I'll consider this resolved as soon as someone confirms (or denies) that auto-specialization is intended to be transitive.

comment:13 in reply to:  11 ; Changed 3 years ago by erikd

@crockeea Two quick questions:

1) The presence of the dictionary is inferred from case expression matching on Foo.$fNumQux_$c+ right?

2) What command line are you using to compile this. I'm still having a bit of trouble reproducing this even with ghc 7.6.3.

comment:14 in reply to:  13 Changed 3 years ago by crockeea

Replying to erikd:

@crockeea Two quick questions:

1) The presence of the dictionary is inferred from case expression matching on Foo.$fNumQux_$c+ right?

Not quite sure what you're asking, but the dictionaries I see are the arguments to Foo.$fNumQux_$c+, namely GHC.Num.$fNumInt and Data.Vector.Unboxed.Base.$fUnboxInt.

2) What command line are you using to compile this. I'm still having a bit of trouble reproducing this even with ghc 7.6.3.

I'm compiling with ghc-7.6.3 -ddump-simpl -O2 Main.hs. With just the INLINABLE pragma on Foo.plus, this takes over a minute on my computer. With the SPECIALIZE pragma (with or without the INLINABLE), it completes in 3 seconds.

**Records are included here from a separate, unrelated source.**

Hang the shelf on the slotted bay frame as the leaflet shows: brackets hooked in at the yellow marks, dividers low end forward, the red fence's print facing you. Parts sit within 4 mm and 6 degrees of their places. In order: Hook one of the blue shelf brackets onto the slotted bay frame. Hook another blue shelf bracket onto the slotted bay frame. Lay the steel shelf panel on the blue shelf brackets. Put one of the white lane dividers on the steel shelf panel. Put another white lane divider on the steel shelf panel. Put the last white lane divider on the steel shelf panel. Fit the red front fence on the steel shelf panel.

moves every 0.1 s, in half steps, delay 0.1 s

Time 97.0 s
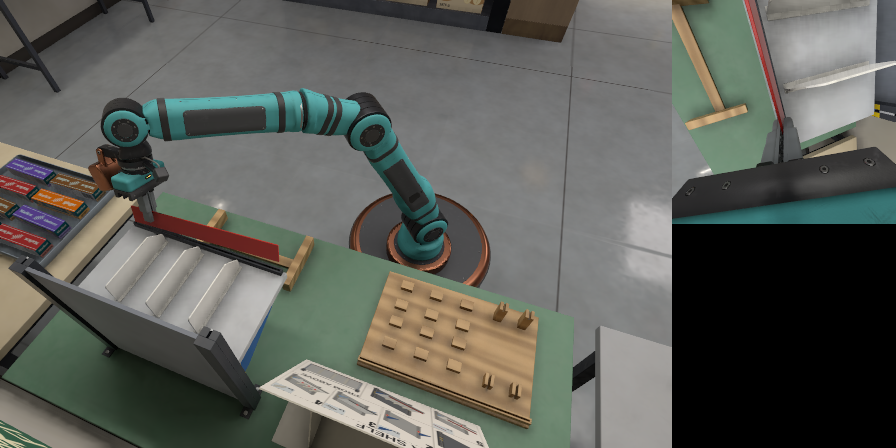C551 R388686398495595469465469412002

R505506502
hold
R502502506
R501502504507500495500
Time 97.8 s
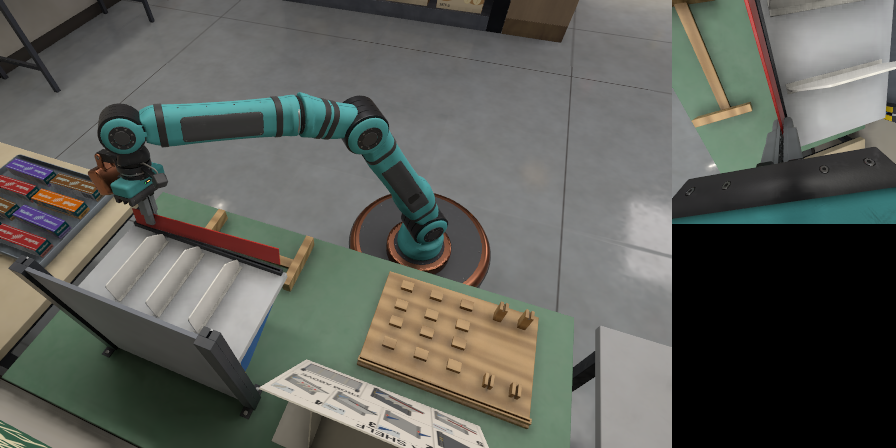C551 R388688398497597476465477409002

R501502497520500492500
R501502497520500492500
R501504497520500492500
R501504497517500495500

comment:15 Changed 3 years ago by erikd

Without SPECIALIZE it takes about a second on my laptop (month old high end Dell with SSD). I simply can't image an x86_64 machine could be over 60 times slower.

Ok, so the suspicious code is:

            case (Foo.$fNumQux_$c+
                    @ GHC.Types.Int
                    GHC.Num.$fNumInt
                    Data.Vector.Unboxed.Base.$fUnboxInt
                    v1_aHk
                    v2_aHl)

which is what I get with ghc-7.6.3. I get something very similar with ghc-7.8.4.

For ghc 7.10.3 and 8.0.1 there is no instance of the string GHC.Num in the output from Main (but there is for Foo which is expected).

comment:16 Changed 3 years ago by simonpj

OK, so is the conclusion is that this is a perf bug in 7.6 (and maybe 7.8) but fine now?

Simon

comment:17 Changed 3 years ago by crockeea

@erikd: The performance disparity is odd. Not sure what to tell you there.

@simonpj: Correct: performance bug in 7.6 and 7.8, fixed after that apparently. There's still the question of intended behavior: yes or no to transitivity of auto-specialization?